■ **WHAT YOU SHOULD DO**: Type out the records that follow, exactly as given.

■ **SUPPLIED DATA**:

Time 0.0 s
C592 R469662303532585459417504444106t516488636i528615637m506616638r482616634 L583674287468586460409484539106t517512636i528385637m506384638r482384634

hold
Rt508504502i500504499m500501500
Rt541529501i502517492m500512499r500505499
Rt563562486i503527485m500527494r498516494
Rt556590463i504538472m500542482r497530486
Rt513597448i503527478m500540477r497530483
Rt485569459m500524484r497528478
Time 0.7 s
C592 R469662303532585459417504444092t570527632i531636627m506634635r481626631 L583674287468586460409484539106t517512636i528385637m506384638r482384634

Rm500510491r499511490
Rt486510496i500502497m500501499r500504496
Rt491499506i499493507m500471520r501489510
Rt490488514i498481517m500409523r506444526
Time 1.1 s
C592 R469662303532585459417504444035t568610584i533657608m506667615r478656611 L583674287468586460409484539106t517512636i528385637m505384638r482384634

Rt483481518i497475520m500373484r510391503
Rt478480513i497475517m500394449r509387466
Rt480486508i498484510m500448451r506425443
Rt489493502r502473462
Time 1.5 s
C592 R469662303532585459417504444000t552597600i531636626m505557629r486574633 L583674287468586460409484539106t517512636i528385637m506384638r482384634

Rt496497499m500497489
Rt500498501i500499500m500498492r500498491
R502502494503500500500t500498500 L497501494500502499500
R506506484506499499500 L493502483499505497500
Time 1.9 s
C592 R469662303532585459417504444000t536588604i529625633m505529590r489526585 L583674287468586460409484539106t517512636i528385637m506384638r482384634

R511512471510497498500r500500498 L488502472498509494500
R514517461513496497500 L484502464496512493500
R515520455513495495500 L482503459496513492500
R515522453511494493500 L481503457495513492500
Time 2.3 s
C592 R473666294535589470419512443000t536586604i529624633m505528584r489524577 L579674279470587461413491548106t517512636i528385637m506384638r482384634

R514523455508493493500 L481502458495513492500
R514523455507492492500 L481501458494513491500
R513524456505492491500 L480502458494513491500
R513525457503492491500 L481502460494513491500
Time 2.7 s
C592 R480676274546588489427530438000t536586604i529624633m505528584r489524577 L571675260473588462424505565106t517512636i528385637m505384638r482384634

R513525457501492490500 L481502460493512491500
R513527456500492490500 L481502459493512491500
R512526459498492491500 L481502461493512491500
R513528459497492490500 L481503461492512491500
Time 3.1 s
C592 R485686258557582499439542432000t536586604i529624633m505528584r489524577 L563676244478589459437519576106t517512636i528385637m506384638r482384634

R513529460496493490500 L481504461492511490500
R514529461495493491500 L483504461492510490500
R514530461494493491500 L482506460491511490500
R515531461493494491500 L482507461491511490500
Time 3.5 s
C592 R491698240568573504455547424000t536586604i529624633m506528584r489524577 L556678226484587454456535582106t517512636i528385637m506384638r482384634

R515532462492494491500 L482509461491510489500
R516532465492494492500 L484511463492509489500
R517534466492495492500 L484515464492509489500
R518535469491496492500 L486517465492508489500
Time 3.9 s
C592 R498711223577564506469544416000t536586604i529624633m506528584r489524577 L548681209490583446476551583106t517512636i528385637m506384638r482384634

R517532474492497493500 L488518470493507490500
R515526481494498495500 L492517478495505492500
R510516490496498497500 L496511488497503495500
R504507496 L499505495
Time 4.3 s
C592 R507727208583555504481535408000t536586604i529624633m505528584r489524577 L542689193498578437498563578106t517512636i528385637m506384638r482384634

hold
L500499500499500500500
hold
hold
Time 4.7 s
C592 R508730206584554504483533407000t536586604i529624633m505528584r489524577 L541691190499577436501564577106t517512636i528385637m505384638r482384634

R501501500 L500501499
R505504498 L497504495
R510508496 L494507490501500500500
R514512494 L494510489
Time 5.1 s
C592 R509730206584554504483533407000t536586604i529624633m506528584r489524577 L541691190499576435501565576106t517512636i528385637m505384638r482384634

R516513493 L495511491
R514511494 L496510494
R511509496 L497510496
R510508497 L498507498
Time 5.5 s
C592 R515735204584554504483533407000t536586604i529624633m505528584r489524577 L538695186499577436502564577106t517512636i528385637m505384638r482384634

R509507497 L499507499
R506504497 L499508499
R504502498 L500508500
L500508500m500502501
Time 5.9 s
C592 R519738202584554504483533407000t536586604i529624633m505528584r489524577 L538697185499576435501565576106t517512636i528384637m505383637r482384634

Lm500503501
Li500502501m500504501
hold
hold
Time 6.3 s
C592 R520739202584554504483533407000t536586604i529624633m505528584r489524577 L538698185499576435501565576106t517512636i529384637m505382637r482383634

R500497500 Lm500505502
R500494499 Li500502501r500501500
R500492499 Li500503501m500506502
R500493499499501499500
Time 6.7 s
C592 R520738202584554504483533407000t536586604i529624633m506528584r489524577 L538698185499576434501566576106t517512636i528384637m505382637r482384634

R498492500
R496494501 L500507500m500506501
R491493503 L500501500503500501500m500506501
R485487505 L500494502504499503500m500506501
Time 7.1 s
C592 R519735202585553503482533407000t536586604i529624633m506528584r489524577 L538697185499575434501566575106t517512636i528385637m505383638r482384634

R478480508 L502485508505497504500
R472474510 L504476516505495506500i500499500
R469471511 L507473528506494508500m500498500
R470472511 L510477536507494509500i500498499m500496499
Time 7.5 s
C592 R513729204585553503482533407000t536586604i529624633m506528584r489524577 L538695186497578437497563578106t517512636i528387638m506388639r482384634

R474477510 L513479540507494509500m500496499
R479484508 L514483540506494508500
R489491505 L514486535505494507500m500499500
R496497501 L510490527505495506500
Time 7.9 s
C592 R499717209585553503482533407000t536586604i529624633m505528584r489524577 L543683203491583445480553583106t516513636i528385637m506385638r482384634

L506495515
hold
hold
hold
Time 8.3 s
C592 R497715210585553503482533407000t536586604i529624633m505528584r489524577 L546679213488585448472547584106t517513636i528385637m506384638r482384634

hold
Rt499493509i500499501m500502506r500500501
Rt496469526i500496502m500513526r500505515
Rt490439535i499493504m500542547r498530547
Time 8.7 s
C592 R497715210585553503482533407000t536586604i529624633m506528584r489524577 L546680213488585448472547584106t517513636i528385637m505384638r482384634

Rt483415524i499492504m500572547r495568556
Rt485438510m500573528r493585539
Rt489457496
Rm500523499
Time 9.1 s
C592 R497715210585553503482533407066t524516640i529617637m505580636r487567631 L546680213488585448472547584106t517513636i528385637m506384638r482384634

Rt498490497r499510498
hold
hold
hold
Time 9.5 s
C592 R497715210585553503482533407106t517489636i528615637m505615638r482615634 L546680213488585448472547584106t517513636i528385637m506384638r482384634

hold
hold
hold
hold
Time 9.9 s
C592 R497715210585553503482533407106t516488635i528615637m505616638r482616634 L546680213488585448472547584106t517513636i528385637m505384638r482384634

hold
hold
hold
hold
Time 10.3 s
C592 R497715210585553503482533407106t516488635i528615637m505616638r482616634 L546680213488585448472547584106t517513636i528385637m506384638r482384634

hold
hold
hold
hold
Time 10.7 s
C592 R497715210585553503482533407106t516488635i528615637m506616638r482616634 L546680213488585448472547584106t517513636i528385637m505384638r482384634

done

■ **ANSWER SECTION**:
Time 0.0 s
C592 R469662303532585459417504444106t516488636i528615637m506616638r482616634 L583674287468586460409484539106t517512636i528385637m506384638r482384634

hold
Rt508504502i500504499m500501500
Rt541529501i502517492m500512499r500505499
Rt563562486i503527485m500527494r498516494
Rt556590463i504538472m500542482r497530486
Rt513597448i503527478m500540477r497530483
Rt485569459m500524484r497528478
Time 0.7 s
C592 R469662303532585459417504444092t570527632i531636627m506634635r481626631 L583674287468586460409484539106t517512636i528385637m506384638r482384634

Rm500510491r499511490
Rt486510496i500502497m500501499r500504496
Rt491499506i499493507m500471520r501489510
Rt490488514i498481517m500409523r506444526
Time 1.1 s
C592 R469662303532585459417504444035t568610584i533657608m506667615r478656611 L583674287468586460409484539106t517512636i528385637m505384638r482384634

Rt483481518i497475520m500373484r510391503
Rt478480513i497475517m500394449r509387466
Rt480486508i498484510m500448451r506425443
Rt489493502r502473462
Time 1.5 s
C592 R469662303532585459417504444000t552597600i531636626m505557629r486574633 L583674287468586460409484539106t517512636i528385637m506384638r482384634

Rt496497499m500497489
Rt500498501i500499500m500498492r500498491
R502502494503500500500t500498500 L497501494500502499500
R506506484506499499500 L493502483499505497500
Time 1.9 s
C592 R469662303532585459417504444000t536588604i529625633m505529590r489526585 L583674287468586460409484539106t517512636i528385637m506384638r482384634

R511512471510497498500r500500498 L488502472498509494500
R514517461513496497500 L484502464496512493500
R515520455513495495500 L482503459496513492500
R515522453511494493500 L481503457495513492500
Time 2.3 s
C592 R473666294535589470419512443000t536586604i529624633m505528584r489524577 L579674279470587461413491548106t517512636i528385637m506384638r482384634

R514523455508493493500 L481502458495513492500
R514523455507492492500 L481501458494513491500
R513524456505492491500 L480502458494513491500
R513525457503492491500 L481502460494513491500
Time 2.7 s
C592 R480676274546588489427530438000t536586604i529624633m505528584r489524577 L571675260473588462424505565106t517512636i528385637m505384638r482384634

R513525457501492490500 L481502460493512491500
R513527456500492490500 L481502459493512491500
R512526459498492491500 L481502461493512491500
R513528459497492490500 L481503461492512491500
Time 3.1 s
C592 R485686258557582499439542432000t536586604i529624633m505528584r489524577 L563676244478589459437519576106t517512636i528385637m506384638r482384634

R513529460496493490500 L481504461492511490500
R514529461495493491500 L483504461492510490500
R514530461494493491500 L482506460491511490500
R515531461493494491500 L482507461491511490500
Time 3.5 s
C592 R491698240568573504455547424000t536586604i529624633m506528584r489524577 L556678226484587454456535582106t517512636i528385637m506384638r482384634

R515532462492494491500 L482509461491510489500
R516532465492494492500 L484511463492509489500
R517534466492495492500 L484515464492509489500
R518535469491496492500 L486517465492508489500
Time 3.9 s
C592 R498711223577564506469544416000t536586604i529624633m506528584r489524577 L548681209490583446476551583106t517512636i528385637m506384638r482384634

R517532474492497493500 L488518470493507490500
R515526481494498495500 L492517478495505492500
R510516490496498497500 L496511488497503495500
R504507496 L499505495
Time 4.3 s
C592 R507727208583555504481535408000t536586604i529624633m505528584r489524577 L542689193498578437498563578106t517512636i528385637m506384638r482384634

hold
L500499500499500500500
hold
hold
Time 4.7 s
C592 R508730206584554504483533407000t536586604i529624633m505528584r489524577 L541691190499577436501564577106t517512636i528385637m505384638r482384634

R501501500 L500501499
R505504498 L497504495
R510508496 L494507490501500500500
R514512494 L494510489
Time 5.1 s
C592 R509730206584554504483533407000t536586604i529624633m506528584r489524577 L541691190499576435501565576106t517512636i528385637m505384638r482384634

R516513493 L495511491
R514511494 L496510494
R511509496 L497510496
R510508497 L498507498
Time 5.5 s
C592 R515735204584554504483533407000t536586604i529624633m505528584r489524577 L538695186499577436502564577106t517512636i528385637m505384638r482384634

R509507497 L499507499
R506504497 L499508499
R504502498 L500508500
L500508500m500502501
Time 5.9 s
C592 R519738202584554504483533407000t536586604i529624633m505528584r489524577 L538697185499576435501565576106t517512636i528384637m505383637r482384634

Lm500503501
Li500502501m500504501
hold
hold
Time 6.3 s
C592 R520739202584554504483533407000t536586604i529624633m505528584r489524577 L538698185499576435501565576106t517512636i529384637m505382637r482383634

R500497500 Lm500505502
R500494499 Li500502501r500501500
R500492499 Li500503501m500506502
R500493499499501499500
Time 6.7 s
C592 R520738202584554504483533407000t536586604i529624633m506528584r489524577 L538698185499576434501566576106t517512636i528384637m505382637r482384634

R498492500
R496494501 L500507500m500506501
R491493503 L500501500503500501500m500506501
R485487505 L500494502504499503500m500506501
Time 7.1 s
C592 R519735202585553503482533407000t536586604i529624633m506528584r489524577 L538697185499575434501566575106t517512636i528385637m505383638r482384634

R478480508 L502485508505497504500
R472474510 L504476516505495506500i500499500
R469471511 L507473528506494508500m500498500
R470472511 L510477536507494509500i500498499m500496499
Time 7.5 s
C592 R513729204585553503482533407000t536586604i529624633m506528584r489524577 L538695186497578437497563578106t517512636i528387638m506388639r482384634

R474477510 L513479540507494509500m500496499
R479484508 L514483540506494508500
R489491505 L514486535505494507500m500499500
R496497501 L510490527505495506500
Time 7.9 s
C592 R499717209585553503482533407000t536586604i529624633m505528584r489524577 L543683203491583445480553583106t516513636i528385637m506385638r482384634

L506495515
hold
hold
hold
Time 8.3 s
C592 R497715210585553503482533407000t536586604i529624633m505528584r489524577 L546679213488585448472547584106t517513636i528385637m506384638r482384634

hold
Rt499493509i500499501m500502506r500500501
Rt496469526i500496502m500513526r500505515
Rt490439535i499493504m500542547r498530547
Time 8.7 s
C592 R497715210585553503482533407000t536586604i529624633m506528584r489524577 L546680213488585448472547584106t517513636i528385637m505384638r482384634

Rt483415524i499492504m500572547r495568556
Rt485438510m500573528r493585539
Rt489457496
Rm500523499
Time 9.1 s
C592 R497715210585553503482533407066t524516640i529617637m505580636r487567631 L546680213488585448472547584106t517513636i528385637m506384638r482384634

Rt498490497r499510498
hold
hold
hold
Time 9.5 s
C592 R497715210585553503482533407106t517489636i528615637m505615638r482615634 L546680213488585448472547584106t517513636i528385637m506384638r482384634

hold
hold
hold
hold
Time 9.9 s
C592 R497715210585553503482533407106t516488635i528615637m505616638r482616634 L546680213488585448472547584106t517513636i528385637m505384638r482384634

hold
hold
hold
hold
Time 10.3 s
C592 R497715210585553503482533407106t516488635i528615637m505616638r482616634 L546680213488585448472547584106t517513636i528385637m506384638r482384634

hold
hold
hold
hold
Time 10.7 s
C592 R497715210585553503482533407106t516488635i528615637m506616638r482616634 L546680213488585448472547584106t517513636i528385637m505384638r482384634

done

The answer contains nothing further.